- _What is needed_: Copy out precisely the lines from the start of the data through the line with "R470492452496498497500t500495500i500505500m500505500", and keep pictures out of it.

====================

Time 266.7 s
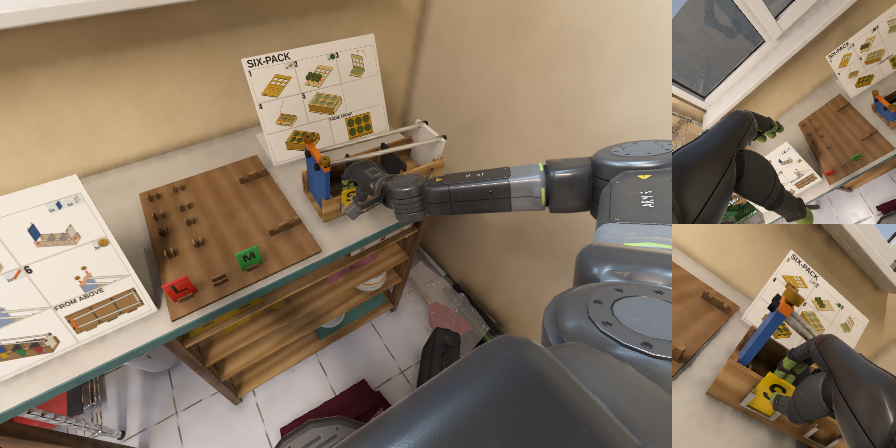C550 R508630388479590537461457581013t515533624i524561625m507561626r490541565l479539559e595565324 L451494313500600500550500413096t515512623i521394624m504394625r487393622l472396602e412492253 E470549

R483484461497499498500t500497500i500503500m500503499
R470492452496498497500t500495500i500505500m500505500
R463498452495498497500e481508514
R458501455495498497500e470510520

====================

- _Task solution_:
Time 266.7 s
C550 R508630388479590537461457581013t515533624i524561625m507561626r490541565l479539559e595565324 L451494313500600500550500413096t515512623i521394624m504394625r487393622l472396602e412492253 E470549

R483484461497499498500t500497500i500503500m500503499
R470492452496498497500t500495500i500505500m500505500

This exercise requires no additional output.